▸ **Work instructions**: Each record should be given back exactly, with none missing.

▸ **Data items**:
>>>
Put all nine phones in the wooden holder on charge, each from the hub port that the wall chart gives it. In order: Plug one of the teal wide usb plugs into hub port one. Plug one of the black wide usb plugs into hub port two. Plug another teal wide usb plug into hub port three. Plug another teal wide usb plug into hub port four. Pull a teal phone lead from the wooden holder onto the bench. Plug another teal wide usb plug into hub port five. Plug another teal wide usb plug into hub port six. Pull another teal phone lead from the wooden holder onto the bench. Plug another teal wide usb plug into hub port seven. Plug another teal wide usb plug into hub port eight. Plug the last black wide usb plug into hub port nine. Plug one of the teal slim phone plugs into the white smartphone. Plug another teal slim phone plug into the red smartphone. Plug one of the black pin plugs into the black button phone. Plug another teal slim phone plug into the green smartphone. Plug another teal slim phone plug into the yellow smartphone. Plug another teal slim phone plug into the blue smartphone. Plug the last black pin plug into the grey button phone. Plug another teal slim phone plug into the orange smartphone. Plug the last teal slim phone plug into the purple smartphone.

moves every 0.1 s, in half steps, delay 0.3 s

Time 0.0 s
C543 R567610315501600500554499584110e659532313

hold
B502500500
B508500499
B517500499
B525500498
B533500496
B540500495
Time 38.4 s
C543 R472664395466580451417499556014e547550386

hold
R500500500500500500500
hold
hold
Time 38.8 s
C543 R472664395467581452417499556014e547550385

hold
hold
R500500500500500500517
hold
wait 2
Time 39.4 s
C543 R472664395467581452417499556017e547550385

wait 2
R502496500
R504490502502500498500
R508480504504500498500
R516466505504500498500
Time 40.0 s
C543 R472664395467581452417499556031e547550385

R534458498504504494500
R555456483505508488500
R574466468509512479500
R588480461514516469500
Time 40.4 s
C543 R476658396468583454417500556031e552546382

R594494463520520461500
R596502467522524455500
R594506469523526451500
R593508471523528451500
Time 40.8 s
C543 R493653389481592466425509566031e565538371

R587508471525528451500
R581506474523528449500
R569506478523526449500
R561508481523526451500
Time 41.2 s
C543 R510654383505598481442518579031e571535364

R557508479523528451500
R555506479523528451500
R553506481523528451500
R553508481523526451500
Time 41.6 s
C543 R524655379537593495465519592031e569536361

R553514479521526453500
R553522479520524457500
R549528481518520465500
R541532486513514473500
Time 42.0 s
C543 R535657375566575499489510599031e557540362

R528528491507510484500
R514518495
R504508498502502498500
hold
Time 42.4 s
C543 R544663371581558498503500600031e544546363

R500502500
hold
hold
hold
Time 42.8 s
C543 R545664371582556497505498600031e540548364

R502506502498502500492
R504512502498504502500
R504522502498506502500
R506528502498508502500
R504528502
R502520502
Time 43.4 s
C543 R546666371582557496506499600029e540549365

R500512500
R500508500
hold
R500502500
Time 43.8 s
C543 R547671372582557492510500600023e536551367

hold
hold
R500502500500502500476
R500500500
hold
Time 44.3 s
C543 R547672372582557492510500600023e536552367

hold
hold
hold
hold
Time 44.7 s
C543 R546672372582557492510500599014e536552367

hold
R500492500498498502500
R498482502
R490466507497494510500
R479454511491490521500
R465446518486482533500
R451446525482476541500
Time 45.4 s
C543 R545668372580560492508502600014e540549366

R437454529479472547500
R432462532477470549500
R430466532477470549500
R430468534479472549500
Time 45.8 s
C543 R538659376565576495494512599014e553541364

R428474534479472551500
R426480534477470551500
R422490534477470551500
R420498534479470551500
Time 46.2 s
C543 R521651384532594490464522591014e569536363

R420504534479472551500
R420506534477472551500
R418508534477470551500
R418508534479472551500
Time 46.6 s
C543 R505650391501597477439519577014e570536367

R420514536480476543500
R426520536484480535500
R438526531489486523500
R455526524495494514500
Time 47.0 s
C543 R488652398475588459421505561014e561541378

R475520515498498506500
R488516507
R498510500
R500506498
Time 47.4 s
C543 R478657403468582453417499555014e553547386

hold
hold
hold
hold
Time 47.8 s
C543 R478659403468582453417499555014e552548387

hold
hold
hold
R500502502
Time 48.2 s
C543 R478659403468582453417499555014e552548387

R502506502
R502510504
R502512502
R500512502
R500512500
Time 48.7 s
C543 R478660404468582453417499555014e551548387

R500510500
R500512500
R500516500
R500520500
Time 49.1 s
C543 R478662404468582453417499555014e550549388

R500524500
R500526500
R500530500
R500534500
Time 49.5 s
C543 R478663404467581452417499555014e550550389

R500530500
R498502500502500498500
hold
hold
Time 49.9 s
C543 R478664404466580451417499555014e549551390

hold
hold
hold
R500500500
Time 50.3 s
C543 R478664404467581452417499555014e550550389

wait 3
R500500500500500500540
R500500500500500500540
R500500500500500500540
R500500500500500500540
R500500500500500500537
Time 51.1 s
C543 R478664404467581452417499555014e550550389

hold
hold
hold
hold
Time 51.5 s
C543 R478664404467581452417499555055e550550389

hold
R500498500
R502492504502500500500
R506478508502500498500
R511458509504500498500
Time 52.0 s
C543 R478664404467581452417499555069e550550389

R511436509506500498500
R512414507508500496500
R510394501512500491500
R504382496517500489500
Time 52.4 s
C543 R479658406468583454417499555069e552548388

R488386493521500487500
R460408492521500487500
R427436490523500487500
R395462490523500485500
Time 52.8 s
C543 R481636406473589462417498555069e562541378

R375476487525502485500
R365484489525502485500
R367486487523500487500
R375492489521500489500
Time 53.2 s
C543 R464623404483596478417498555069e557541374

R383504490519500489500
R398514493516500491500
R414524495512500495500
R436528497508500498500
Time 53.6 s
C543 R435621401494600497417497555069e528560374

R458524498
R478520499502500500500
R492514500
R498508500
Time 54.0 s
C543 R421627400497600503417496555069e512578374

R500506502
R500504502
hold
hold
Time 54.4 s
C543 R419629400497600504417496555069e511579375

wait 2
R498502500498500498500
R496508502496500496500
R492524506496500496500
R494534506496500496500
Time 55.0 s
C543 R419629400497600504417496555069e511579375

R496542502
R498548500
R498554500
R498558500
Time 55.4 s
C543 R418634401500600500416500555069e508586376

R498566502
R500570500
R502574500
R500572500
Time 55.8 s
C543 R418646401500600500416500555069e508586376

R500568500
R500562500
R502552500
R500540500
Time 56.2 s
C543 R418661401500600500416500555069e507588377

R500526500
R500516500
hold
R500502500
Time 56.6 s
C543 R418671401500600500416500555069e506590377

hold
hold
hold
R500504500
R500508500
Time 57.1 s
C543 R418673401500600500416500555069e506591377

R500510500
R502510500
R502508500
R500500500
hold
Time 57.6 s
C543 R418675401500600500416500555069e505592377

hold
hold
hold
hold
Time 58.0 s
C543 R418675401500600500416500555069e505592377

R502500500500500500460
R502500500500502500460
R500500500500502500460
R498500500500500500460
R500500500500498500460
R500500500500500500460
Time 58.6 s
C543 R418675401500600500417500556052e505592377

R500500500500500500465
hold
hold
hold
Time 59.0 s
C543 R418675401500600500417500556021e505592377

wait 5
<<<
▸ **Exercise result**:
Put all nine phones in the wooden holder on charge, each from the hub port that the wall chart gives it. In order: Plug one of the teal wide usb plugs into hub port one. Plug one of the black wide usb plugs into hub port two. Plug another teal wide usb plug into hub port three. Plug another teal wide usb plug into hub port four. Pull a teal phone lead from the wooden holder onto the bench. Plug another teal wide usb plug into hub port five. Plug another teal wide usb plug into hub port six. Pull another teal phone lead from the wooden holder onto the bench. Plug another teal wide usb plug into hub port seven. Plug another teal wide usb plug into hub port eight. Plug the last black wide usb plug into hub port nine. Plug one of the teal slim phone plugs into the white smartphone. Plug another teal slim phone plug into the red smartphone. Plug one of the black pin plugs into the black button phone. Plug another teal slim phone plug into the green smartphone. Plug another teal slim phone plug into the yellow smartphone. Plug another teal slim phone plug into the blue smartphone. Plug the last black pin plug into the grey button phone. Plug another teal slim phone plug into the orange smartphone. Plug the last teal slim phone plug into the purple smartphone.

moves every 0.1 s, in half steps, delay 0.3 s

Time 0.0 s
C543 R567610315501600500554499584110e659532313

hold
B502500500
B508500499
B517500499
B525500498
B533500496
B540500495
Time 38.4 s
C543 R472664395466580451417499556014e547550386

hold
R500500500500500500500
hold
hold
Time 38.8 s
C543 R472664395467581452417499556014e547550385

hold
hold
R500500500500500500517
hold
wait 2
Time 39.4 s
C543 R472664395467581452417499556017e547550385

wait 2
R502496500
R504490502502500498500
R508480504504500498500
R516466505504500498500
Time 40.0 s
C543 R472664395467581452417499556031e547550385

R534458498504504494500
R555456483505508488500
R574466468509512479500
R588480461514516469500
Time 40.4 s
C543 R476658396468583454417500556031e552546382

R594494463520520461500
R596502467522524455500
R594506469523526451500
R593508471523528451500
Time 40.8 s
C543 R493653389481592466425509566031e565538371

R587508471525528451500
R581506474523528449500
R569506478523526449500
R561508481523526451500
Time 41.2 s
C543 R510654383505598481442518579031e571535364

R557508479523528451500
R555506479523528451500
R553506481523528451500
R553508481523526451500
Time 41.6 s
C543 R524655379537593495465519592031e569536361

R553514479521526453500
R553522479520524457500
R549528481518520465500
R541532486513514473500
Time 42.0 s
C543 R535657375566575499489510599031e557540362

R528528491507510484500
R514518495
R504508498502502498500
hold
Time 42.4 s
C543 R544663371581558498503500600031e544546363

R500502500
hold
hold
hold
Time 42.8 s
C543 R545664371582556497505498600031e540548364

R502506502498502500492
R504512502498504502500
R504522502498506502500
R506528502498508502500
R504528502
R502520502
Time 43.4 s
C543 R546666371582557496506499600029e540549365

R500512500
R500508500
hold
R500502500
Time 43.8 s
C543 R547671372582557492510500600023e536551367

hold
hold
R500502500500502500476
R500500500
hold
Time 44.3 s
C543 R547672372582557492510500600023e536552367

hold
hold
hold
hold
Time 44.7 s
C543 R546672372582557492510500599014e536552367

hold
R500492500498498502500
R498482502
R490466507497494510500
R479454511491490521500
R465446518486482533500
R451446525482476541500
Time 45.4 s
C543 R545668372580560492508502600014e540549366

R437454529479472547500
R432462532477470549500
R430466532477470549500
R430468534479472549500
Time 45.8 s
C543 R538659376565576495494512599014e553541364

R428474534479472551500
R426480534477470551500
R422490534477470551500
R420498534479470551500
Time 46.2 s
C543 R521651384532594490464522591014e569536363

R420504534479472551500
R420506534477472551500
R418508534477470551500
R418508534479472551500
Time 46.6 s
C543 R505650391501597477439519577014e570536367

R420514536480476543500
R426520536484480535500
R438526531489486523500
R455526524495494514500
Time 47.0 s
C543 R488652398475588459421505561014e561541378

R475520515498498506500
R488516507
R498510500
R500506498
Time 47.4 s
C543 R478657403468582453417499555014e553547386

hold
hold
hold
hold
Time 47.8 s
C543 R478659403468582453417499555014e552548387

hold
hold
hold
R500502502
Time 48.2 s
C543 R478659403468582453417499555014e552548387

R502506502
R502510504
R502512502
R500512502
R500512500
Time 48.7 s
C543 R478660404468582453417499555014e551548387

R500510500
R500512500
R500516500
R500520500
Time 49.1 s
C543 R478662404468582453417499555014e550549388

R500524500
R500526500
R500530500
R500534500
Time 49.5 s
C543 R478663404467581452417499555014e550550389

R500530500
R498502500502500498500
hold
hold
Time 49.9 s
C543 R478664404466580451417499555014e549551390

hold
hold
hold
R500500500
Time 50.3 s
C543 R478664404467581452417499555014e550550389

wait 3
R500500500500500500540
R500500500500500500540
R500500500500500500540
R500500500500500500540
R500500500500500500537
Time 51.1 s
C543 R478664404467581452417499555014e550550389

hold
hold
hold
hold
Time 51.5 s
C543 R478664404467581452417499555055e550550389

hold
R500498500
R502492504502500500500
R506478508502500498500
R511458509504500498500
Time 52.0 s
C543 R478664404467581452417499555069e550550389

R511436509506500498500
R512414507508500496500
R510394501512500491500
R504382496517500489500
Time 52.4 s
C543 R479658406468583454417499555069e552548388

R488386493521500487500
R460408492521500487500
R427436490523500487500
R395462490523500485500
Time 52.8 s
C543 R481636406473589462417498555069e562541378

R375476487525502485500
R365484489525502485500
R367486487523500487500
R375492489521500489500
Time 53.2 s
C543 R464623404483596478417498555069e557541374

R383504490519500489500
R398514493516500491500
R414524495512500495500
R436528497508500498500
Time 53.6 s
C543 R435621401494600497417497555069e528560374

R458524498
R478520499502500500500
R492514500
R498508500
Time 54.0 s
C543 R421627400497600503417496555069e512578374

R500506502
R500504502
hold
hold
Time 54.4 s
C543 R419629400497600504417496555069e511579375

wait 2
R498502500498500498500
R496508502496500496500
R492524506496500496500
R494534506496500496500
Time 55.0 s
C543 R419629400497600504417496555069e511579375

R496542502
R498548500
R498554500
R498558500
Time 55.4 s
C543 R418634401500600500416500555069e508586376

R498566502
R500570500
R502574500
R500572500
Time 55.8 s
C543 R418646401500600500416500555069e508586376

R500568500
R500562500
R502552500
R500540500
Time 56.2 s
C543 R418661401500600500416500555069e507588377

R500526500
R500516500
hold
R500502500
Time 56.6 s
C543 R418671401500600500416500555069e506590377

hold
hold
hold
R500504500
R500508500
Time 57.1 s
C543 R418673401500600500416500555069e506591377

R500510500
R502510500
R502508500
R500500500
hold
Time 57.6 s
C543 R418675401500600500416500555069e505592377

hold
hold
hold
hold
Time 58.0 s
C543 R418675401500600500416500555069e505592377

R502500500500500500460
R502500500500502500460
R500500500500502500460
R498500500500500500460
R500500500500498500460
R500500500500500500460
Time 58.6 s
C543 R418675401500600500417500556052e505592377

R500500500500500500465
hold
hold
hold
Time 59.0 s
C543 R418675401500600500417500556021e505592377

wait 5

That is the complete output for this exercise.